Warga Diharapkan Turut Jaga Kualitas Air Tanah

13 April 2018 
74

BEKASI - Pemerintah Kota Bekasi berharap warga yang tinggal di wilayahnya turut aktif dalam menjaga kualitas air tanah dan air permukaan di Kota Bekasi. Upaya ini bisa dilakukan dengan melakukan pengelolaan air limbah domestik. 

 

Kepala Bidang Perumahan dan Permukiman pada Dinas Perumahan, Kawasan Permukiman dan Pertanahan (Perkimtan) Kota Bekasi, Imas Asiah menyampaikan, kentuan ini telah diatur dalam Peraturan Daerah Nomnor 05 Tahun 2018 tentang pengolahan air limbah domestik. Karena itu untuk mempermudah warga melakukan pengelolaan limbah tersebut pemerintah meluncurkan aplikasi Layanan Lumpur Tinja Terjadwal (L2T2) yang mudah diunduh warga melalui gawai berbasis android milik mereka. 

 

“Sudah ada aplikasinya sejak 2017 kemarin, warga bisa menggunduh dan memakainya melalui ponsel mereka masing-masing,” kata Imas, Rabu (11/4). 

 

Menurut Imas, limbah domestik sebagaimana diatur dalam payung hukum tersebut di antaranya adalah air limbah kakus (black water) dab air Lucian rumah tangga (grey water).

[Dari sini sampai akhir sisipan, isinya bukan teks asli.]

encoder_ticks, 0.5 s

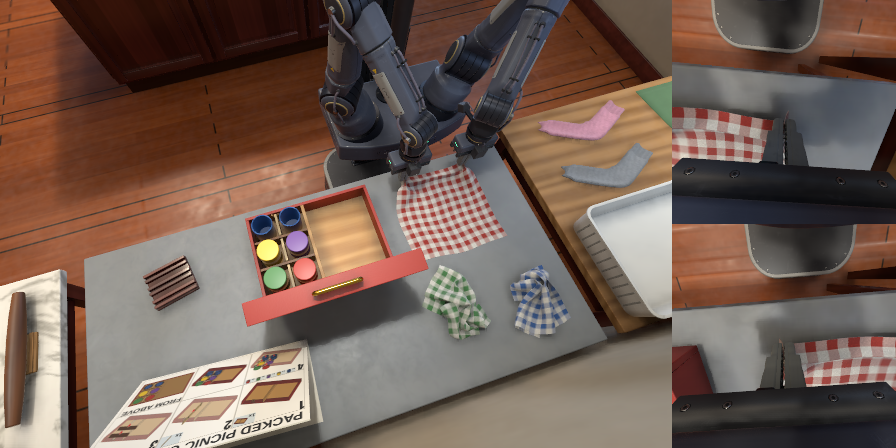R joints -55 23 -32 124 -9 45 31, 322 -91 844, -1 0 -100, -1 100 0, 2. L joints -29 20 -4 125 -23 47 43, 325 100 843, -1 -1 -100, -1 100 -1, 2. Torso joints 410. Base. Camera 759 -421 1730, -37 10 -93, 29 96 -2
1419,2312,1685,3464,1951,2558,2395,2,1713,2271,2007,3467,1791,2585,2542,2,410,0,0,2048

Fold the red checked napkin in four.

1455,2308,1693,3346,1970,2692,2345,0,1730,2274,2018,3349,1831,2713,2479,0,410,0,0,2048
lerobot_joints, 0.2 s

Untuk itu, tiap hunian atau bangunan wajib memiliki Sistem Pengolahan Air Limbah Domestik Setempat (SPALD-S) atau septictank ber-SNI. 

 

Sebetulnya, kata Imas, program sanitasi pembuangan air limbah domestik secara online ini adalah program penyediaan sanitasi laik bagi masyarakat dari Kementerian Pekerjaan Umum dan Perumahan Rakyat (PUPR). Programnya, adalam untuk menyediakan akses air mimun dan pemukjman kumuh.

 

"Program ini awalnya berkaitan erat dengan program 100-0-100 dari pemerintah pusat," ujar Imas.

 

Imas menjelaskan, program prioritas yang merupKan penyediaan akses air mimum bersih bagi warga tentunya berkaitan dengan sistem pembuangan air limbah domestik. Sedangkan, di Kota Bekasi pembuangan limbah domestik ke Instalasi Pengolahan Limbah Domestik (IPLD) baru tercapai 5% dari seluruh kawasan pemukiman di Kota Bekasi. Artinya, masih ada 95% lagi potensi pembuangan limbah domestik tersebut belum terintegrasi pada IPLD.

 

Agar program ini terlaksana, pemerintah setempat pun telah bekerjasama dengan 50 penyedia jasa tinja swasta yang ada di Kota Bekasi. Sebab, saat ini pemerintah setempat baru memiliki 7 unit mobil penyedot air limbah domestik. 

 

“Tarif pemungutan retribusi penyedotan tinja telah diatur dalam Perda soal retribusi,” jelas dia.

 

Sementara itu, Kepala UPTD Pengelolaan Air Limbah Domestik pada Dinas Perumahan, Kawasan Permukiman dan Pertanahan (Perkimtan) Kota Bekasi, Andrea Sucipto menjelaskan, adapun retribusi dalam pengedotan lumpur limbah domestik diatur dalamn Peraturan Daerah nomor 09 Tahun 2018 tentang Retribusi Daerah. Klasifikasi tarif berdasarkan dengan tipe rumah tinggal

 

“Tarif bagi rumah tinggal, gedung asrama hingga kantor berbeda,” kata dia.

 

Untuk rumah tinggal bertipe subsidi (Perumnas) pemerintah menetapkan tarif sebesar Rp50 ribu/meter kubik (m3), perumahan menengah sebesar Rp70 ribu/m3, serta real estate sebesar Rp100 ribu/m3. Untuk bangunan seperti asrama, kantor, lembaga pendidikan, lembaga sosial, serta bangunan lain sejenis dikenakan tarif sebesar Rp75 ribu/m3, serta untuk bangunan bertipe kantor swasta, toko, rumah sakit dan tempat usaha lainnya adalah sebesar Rp150 ribu/m3.

 

Di luar masalah tarif, kata Andrea, pemerintah pun saat ini tengah berupaya menyiapkan kredit pembuatan SPALD-S bagi warga yang kurang mampu. Hal ini dilakukan agar kesehatan warga ekonomi menengah ke bawah tetap terjamin.

 

“Kalau air tanah mereka tercemar tentu kesehatan mereka juga akan terganggu, maka dari itu kami sedang bikin formula untuk cara pengkreditannya,” tandas Andrea.